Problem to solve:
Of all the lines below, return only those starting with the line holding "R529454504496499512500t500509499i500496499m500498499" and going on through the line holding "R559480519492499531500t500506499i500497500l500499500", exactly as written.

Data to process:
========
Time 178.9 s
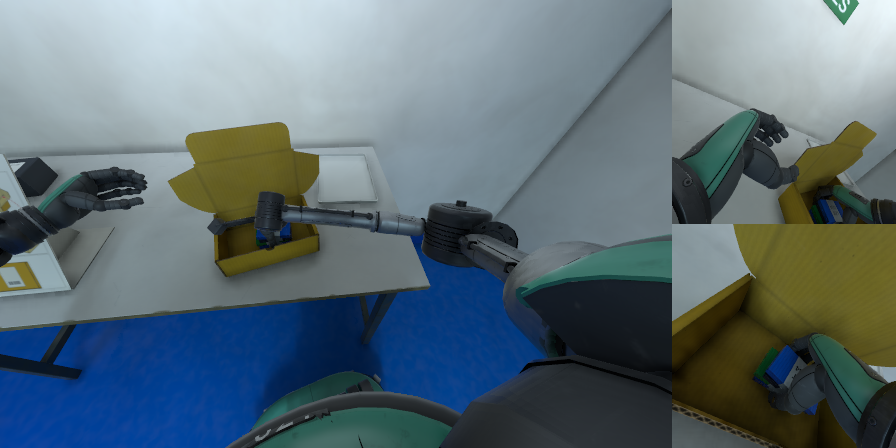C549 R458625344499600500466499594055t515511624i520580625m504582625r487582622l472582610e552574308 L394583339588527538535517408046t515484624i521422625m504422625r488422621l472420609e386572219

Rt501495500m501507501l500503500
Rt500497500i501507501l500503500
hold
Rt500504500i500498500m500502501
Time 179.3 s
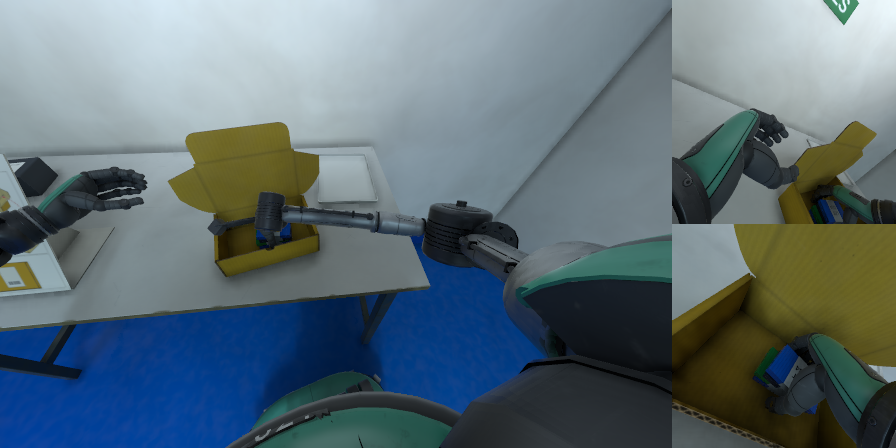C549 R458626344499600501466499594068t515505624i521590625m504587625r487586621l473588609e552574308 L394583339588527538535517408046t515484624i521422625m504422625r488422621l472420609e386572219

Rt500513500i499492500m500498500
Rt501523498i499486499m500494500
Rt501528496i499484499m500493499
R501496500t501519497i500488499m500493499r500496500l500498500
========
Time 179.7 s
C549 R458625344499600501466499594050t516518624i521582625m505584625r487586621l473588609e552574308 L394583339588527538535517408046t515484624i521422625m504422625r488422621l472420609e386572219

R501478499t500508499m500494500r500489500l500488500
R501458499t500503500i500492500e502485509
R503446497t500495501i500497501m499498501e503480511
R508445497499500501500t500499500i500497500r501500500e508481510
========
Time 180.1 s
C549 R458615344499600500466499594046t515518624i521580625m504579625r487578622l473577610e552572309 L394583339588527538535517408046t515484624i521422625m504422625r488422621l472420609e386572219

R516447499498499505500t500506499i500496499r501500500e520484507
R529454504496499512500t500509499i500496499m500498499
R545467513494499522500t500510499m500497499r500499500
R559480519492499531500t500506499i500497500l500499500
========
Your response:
R529454504496499512500t500509499i500496499m500498499
R545467513494499522500t500510499m500497499r500499500
R559480519492499531500t500506499i500497500l500499500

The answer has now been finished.